L’identification des profils : la fiche de poste peut faire figurer des éléments sur le profil recherché, notamment en termes de qualification et de maîtrise technique de certains outils, d’expérience, de tempérament et de motivations. Attention toutefois à ne pas trop détailler le profil recherché, car plus vous additionnez les critères, plus vous restreignez vos chances de recevoir une variété de candidatures intéressantes. Or, ce que vous cherchez, ce n’est pas votre double ni un mouton à 5 pattes, mais quelqu’un qui va apporter de la valeur ajoutée sur des besoins ciblés.

La communication de votre offre d’emploi : pour attirer les candidats à vous, vous pouvez passer par des instances expertes de la mise en relation entre employeurs et candidats, publiques (Pôle emploi) ou privées (APEC, cabinets de recrutement…), communiquer sur votre site, dans la presse ou via les réseaux sociaux, mobiliser votre réseau de contacts… Pensez aussi à rassembler les candidatures spontanées que vous avez pu recevoir à un moment où vous n’aviez pas de poste à proposer. Vous pouvez encore organiser un challenge pour communiquer de façon ludique sur votre offre d’emploi et tester la motivation et les qualités des candidats.

La sélection des candidats : méfiez-vous de vos biais décisionnels : des stéréotypes et idées toutes faites de « la tête de l’emploi » peuvent vous faire passer à côté de la perle rare. Éliminez les candidatures qui ne correspondent assurément pas à votre besoin, mettez de côté celles qui vous séduisent d’emblée et intéressez-vous surtout à la pile intermédiaire, celle des personnes qui ne vous ont pas immédiatement tapé dans l’œil mais qui ont des points forts sur un ou plusieurs éléments de la fiche de poste, même si elles ont à renforcer leur expérience sur d’autres attendus. Il est en effet souvent plus intéressant de recruter quelqu’un en fonction de sa marge de progression que sur la foi de ses acquis. 

L’entretien de recrutement et la négociation : votre présélection effectuée, il est temps de rencontrer les candidats. Les enjeux :

  • vérifier que la personne a bien compris la fiche de poste et que ses compétences et appétences sont en adéquation avec vos besoins ;
  • comprendre les motivations du candidat ;
  • cerner une personnalité ;
  • engager la discussion sur les conditions d’emploi et de travail : type de contrat, temps plein ou temps partiel, jours et horaires de travail, rémunération et avantages, perspectives d’évolution… Méfiez-vous des candidats prêts à accepter tout ce que vous leur proposez sans demander de compléments d’information ni discuter des conditions : cela peut être le signe de motivations insuffisamment approfondies, d’un déficit de projection dans la réalité du travail ou d’un tempérament insuffisamment affirmé qui pourrait ensuite se concrétiser par des comportements de fuite ou de renfermement face aux difficultés. Ne prenez pas non plus forcément le candidat le moins gourmand en salaire : s’il demande beaucoup moins que les autres, c’est peut-être qu’il n’a pas pleinement pris la mesure des responsabilités auxquelles sa fonction l’appelle et du niveau d’attentes que vous avez sur ce poste ;
  • répondre aux questions du candidat : la pertinence de ses questions est un très bon indicateur de sa capacité à se projeter dans la fonction ;
  • au besoin, demander des recommandations : en contactant un précédent employeur, vous allez pouvoir conforter ou infirmer des intuitions sur le candidat.

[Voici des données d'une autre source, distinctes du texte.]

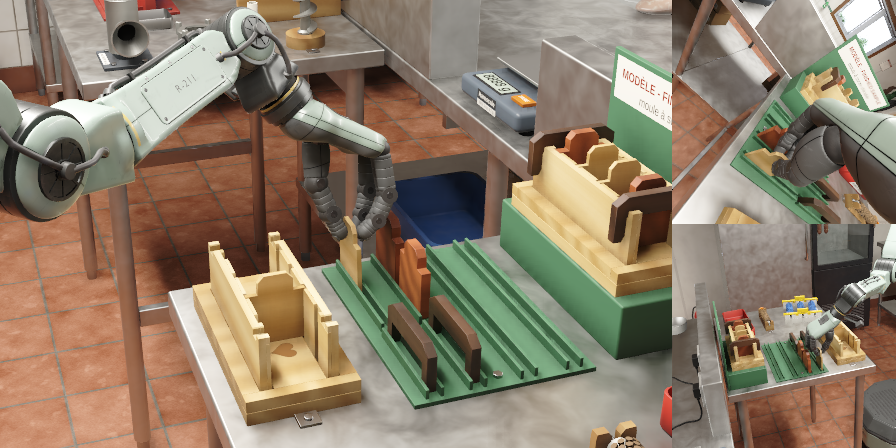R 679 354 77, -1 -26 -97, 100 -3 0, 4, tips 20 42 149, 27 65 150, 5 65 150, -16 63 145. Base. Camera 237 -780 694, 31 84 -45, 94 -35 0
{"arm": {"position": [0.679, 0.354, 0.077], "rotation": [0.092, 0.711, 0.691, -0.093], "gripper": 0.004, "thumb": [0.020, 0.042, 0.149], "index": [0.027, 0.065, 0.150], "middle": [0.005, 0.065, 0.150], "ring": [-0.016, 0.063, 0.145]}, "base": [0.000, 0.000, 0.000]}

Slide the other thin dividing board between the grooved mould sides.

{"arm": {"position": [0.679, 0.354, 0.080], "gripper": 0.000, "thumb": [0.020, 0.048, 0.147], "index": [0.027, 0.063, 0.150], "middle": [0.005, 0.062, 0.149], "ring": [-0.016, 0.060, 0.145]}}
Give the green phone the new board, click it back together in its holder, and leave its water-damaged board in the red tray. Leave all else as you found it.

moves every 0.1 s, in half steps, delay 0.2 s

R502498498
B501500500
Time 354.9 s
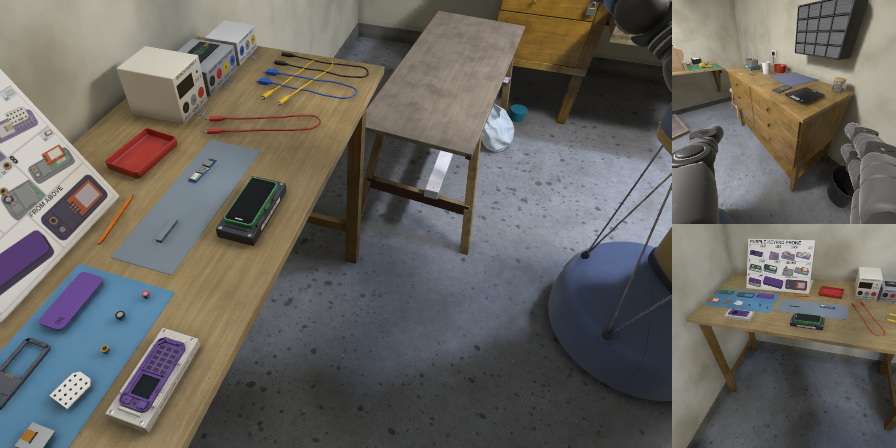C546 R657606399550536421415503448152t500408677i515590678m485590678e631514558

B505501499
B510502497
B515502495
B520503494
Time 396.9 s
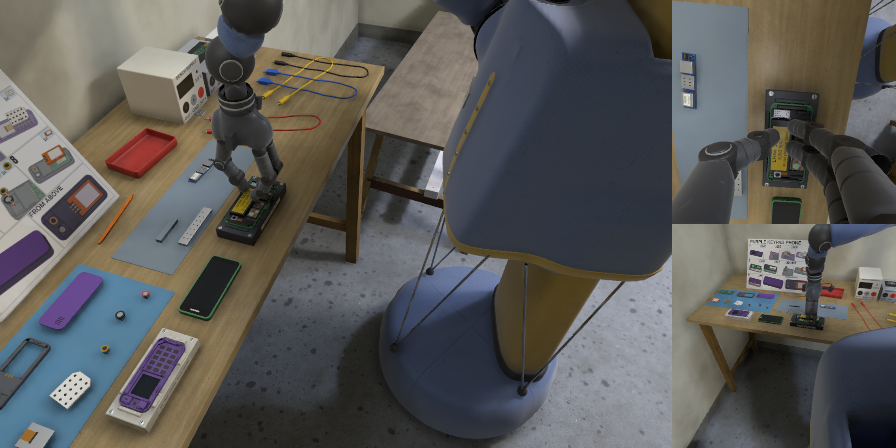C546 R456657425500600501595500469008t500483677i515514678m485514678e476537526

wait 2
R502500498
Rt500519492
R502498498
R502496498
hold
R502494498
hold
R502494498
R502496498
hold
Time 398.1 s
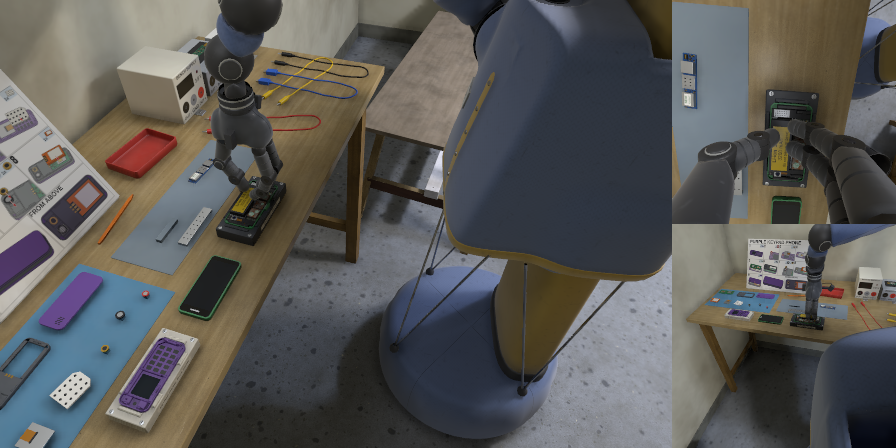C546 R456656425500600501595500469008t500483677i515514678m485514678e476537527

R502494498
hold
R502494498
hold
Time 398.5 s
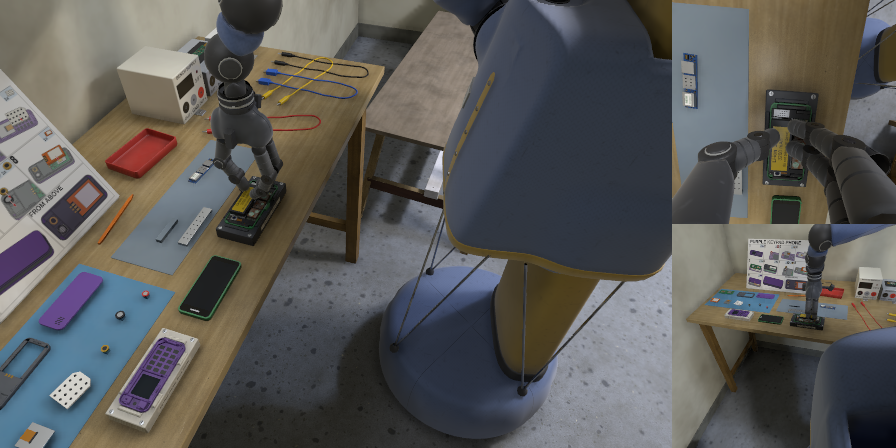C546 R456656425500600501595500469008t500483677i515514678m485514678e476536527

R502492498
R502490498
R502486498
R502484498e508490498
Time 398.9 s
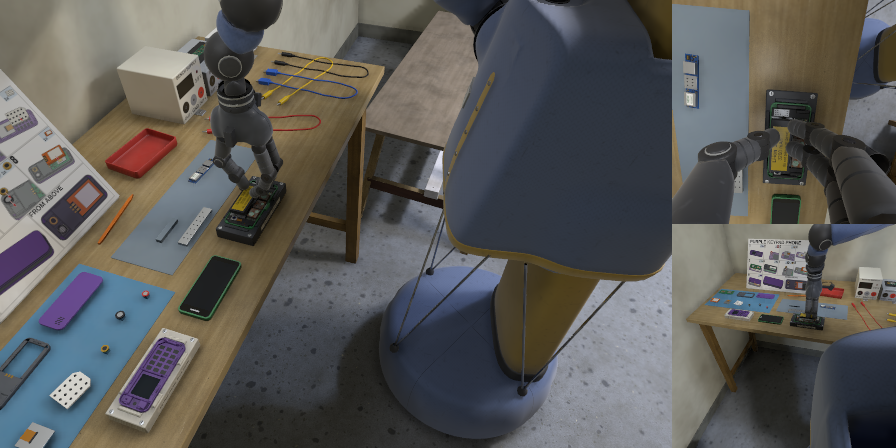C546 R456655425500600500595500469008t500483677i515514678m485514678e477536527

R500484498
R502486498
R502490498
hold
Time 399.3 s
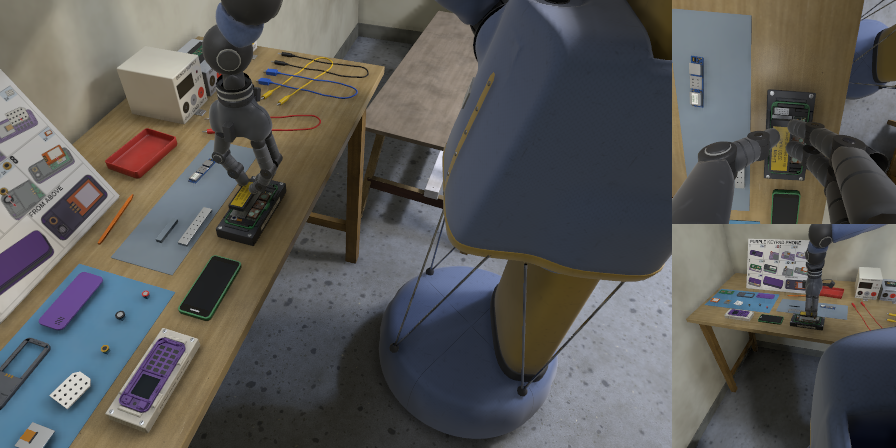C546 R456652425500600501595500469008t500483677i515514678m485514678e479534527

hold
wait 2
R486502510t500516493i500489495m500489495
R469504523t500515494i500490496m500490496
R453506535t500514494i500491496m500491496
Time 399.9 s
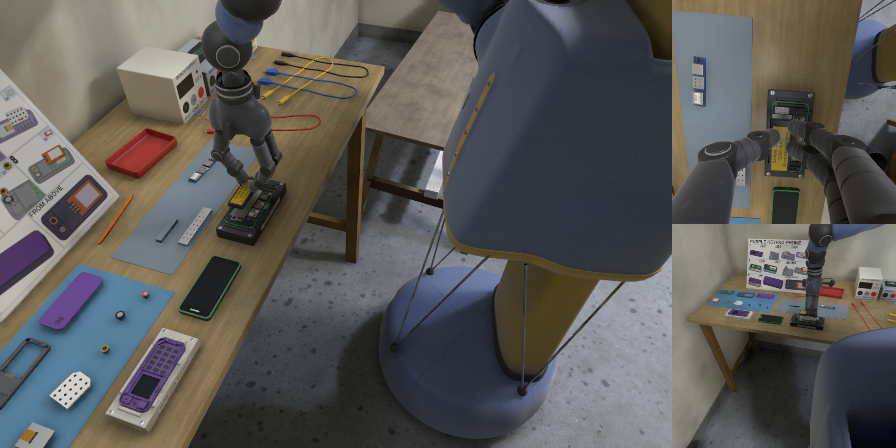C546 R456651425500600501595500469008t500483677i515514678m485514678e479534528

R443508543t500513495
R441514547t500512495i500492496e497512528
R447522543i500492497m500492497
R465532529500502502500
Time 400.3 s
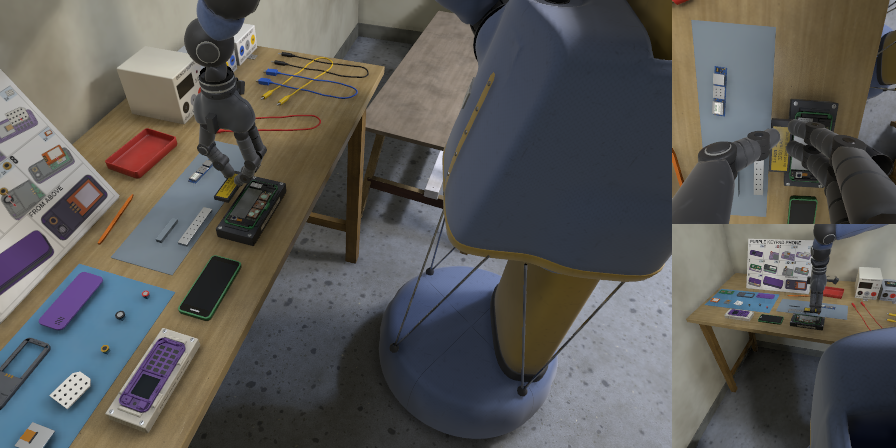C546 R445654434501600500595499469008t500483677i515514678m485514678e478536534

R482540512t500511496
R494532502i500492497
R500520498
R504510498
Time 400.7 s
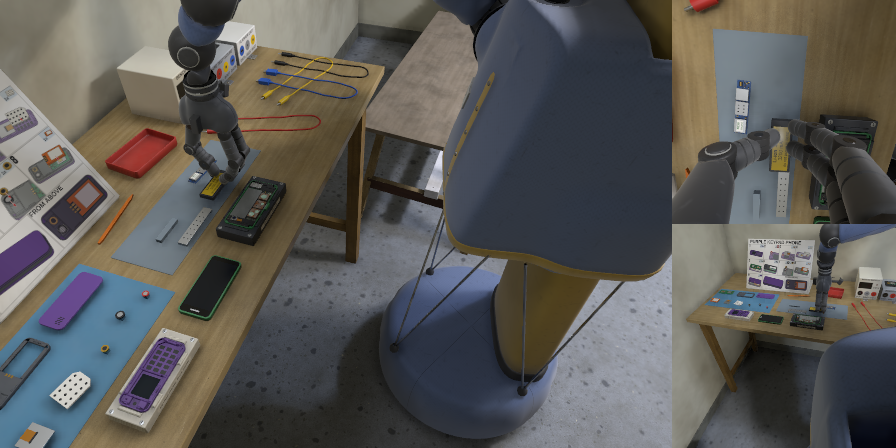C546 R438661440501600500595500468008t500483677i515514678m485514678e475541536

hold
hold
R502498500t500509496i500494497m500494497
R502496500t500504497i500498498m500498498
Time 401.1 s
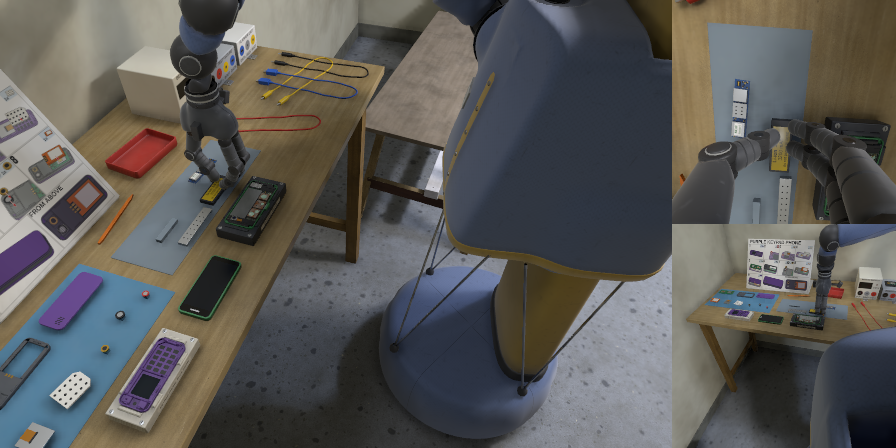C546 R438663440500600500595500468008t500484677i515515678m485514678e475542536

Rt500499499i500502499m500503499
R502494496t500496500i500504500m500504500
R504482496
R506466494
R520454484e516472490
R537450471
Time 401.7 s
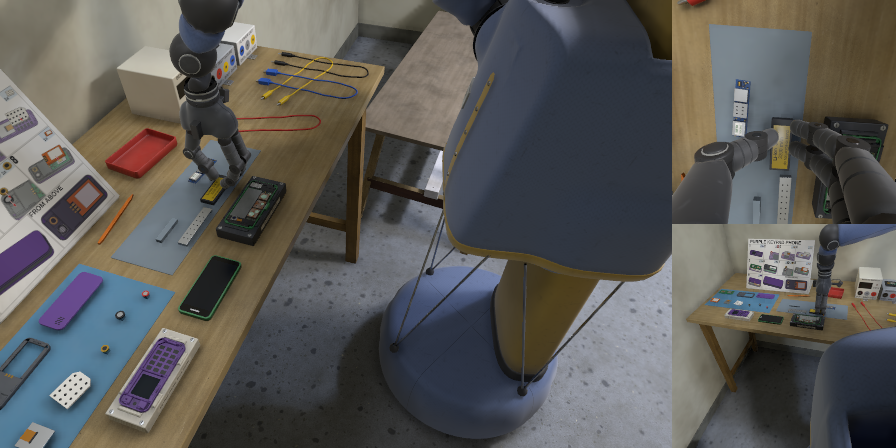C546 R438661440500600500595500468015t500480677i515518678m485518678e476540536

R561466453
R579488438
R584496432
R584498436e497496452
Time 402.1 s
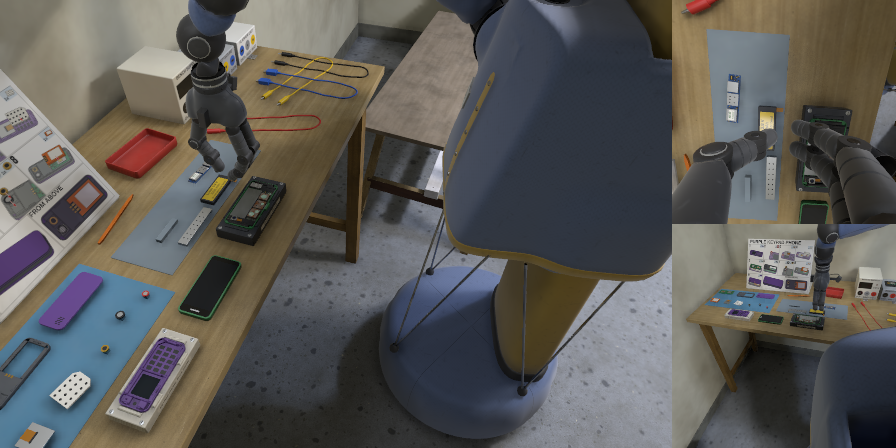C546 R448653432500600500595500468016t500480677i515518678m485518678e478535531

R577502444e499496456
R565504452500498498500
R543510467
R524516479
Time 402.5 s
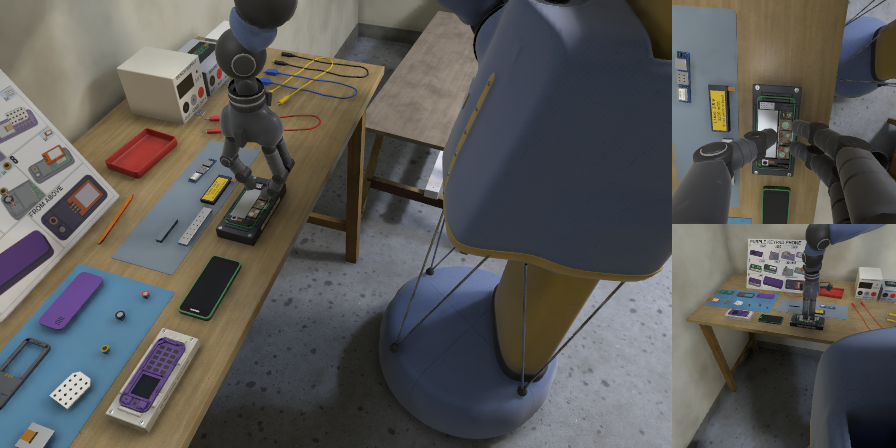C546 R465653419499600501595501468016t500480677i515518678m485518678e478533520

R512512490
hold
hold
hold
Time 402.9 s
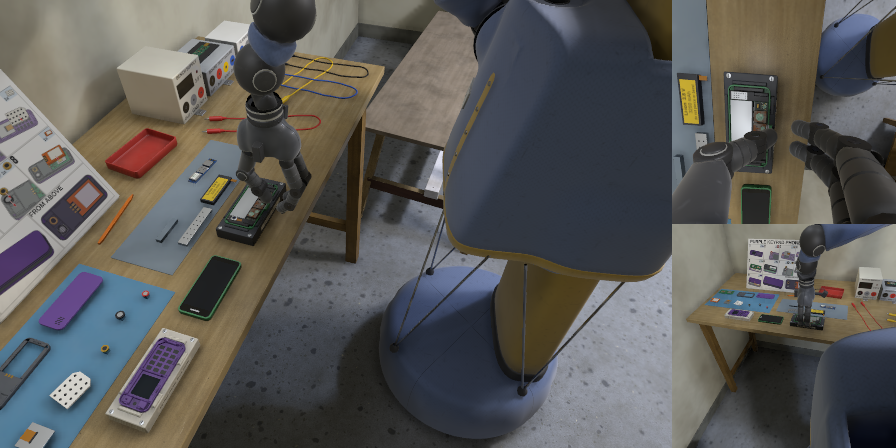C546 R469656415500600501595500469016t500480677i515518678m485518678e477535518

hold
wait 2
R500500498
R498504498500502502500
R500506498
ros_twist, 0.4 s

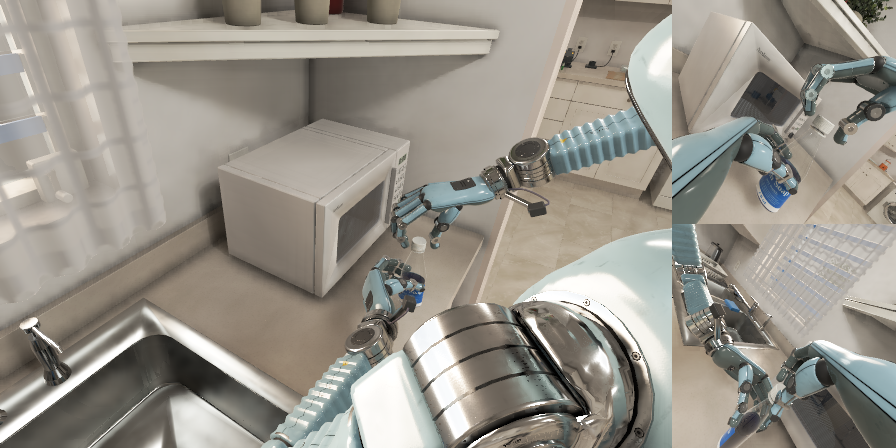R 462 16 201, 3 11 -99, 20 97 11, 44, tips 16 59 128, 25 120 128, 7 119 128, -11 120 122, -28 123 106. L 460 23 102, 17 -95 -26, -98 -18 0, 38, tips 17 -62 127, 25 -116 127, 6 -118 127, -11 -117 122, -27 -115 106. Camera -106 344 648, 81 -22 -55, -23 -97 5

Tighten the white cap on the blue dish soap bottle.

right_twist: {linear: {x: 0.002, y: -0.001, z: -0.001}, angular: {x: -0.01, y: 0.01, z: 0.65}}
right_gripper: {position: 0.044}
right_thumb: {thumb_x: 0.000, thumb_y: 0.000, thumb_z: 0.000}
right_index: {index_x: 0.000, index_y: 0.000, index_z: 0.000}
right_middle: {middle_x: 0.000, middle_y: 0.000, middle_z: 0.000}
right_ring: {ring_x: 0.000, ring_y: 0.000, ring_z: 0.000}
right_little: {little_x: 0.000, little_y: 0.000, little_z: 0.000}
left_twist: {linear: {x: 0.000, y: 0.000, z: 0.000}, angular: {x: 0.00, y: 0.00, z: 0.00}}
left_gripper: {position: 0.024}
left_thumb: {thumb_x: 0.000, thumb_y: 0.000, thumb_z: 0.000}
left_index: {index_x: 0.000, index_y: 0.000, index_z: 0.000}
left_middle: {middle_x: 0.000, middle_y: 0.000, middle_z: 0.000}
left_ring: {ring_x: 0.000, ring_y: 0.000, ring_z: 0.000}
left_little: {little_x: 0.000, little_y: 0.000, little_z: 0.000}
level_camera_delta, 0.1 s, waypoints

La rédaction et la signature du contrat de travail : vous avez trouvé le bon candidat ? Bravo ! Il n’y a plus qu’à rédiger le contrat de travail, préférablement avec l’accompagnement d’un juriste ou d’un expert-comptable et à le parapher et le signer en 2 exemplaires. Vous pouvez faire signer un contrat de travail en CDI ou en CDD jusqu’à 2 jours après le commencement de la mission, en vertu d’une jurisprudence tolérante sur les délais de mise en œuvre d’une nouvelle embauche. Si, à l’issue du premier mois d’exercice, le contrat de travail n’a toujours pas été signé, le salarié est réputé embauché à temps plein, en CDI et sans période d’essai. Son bulletin de salaire fait foi en la matière.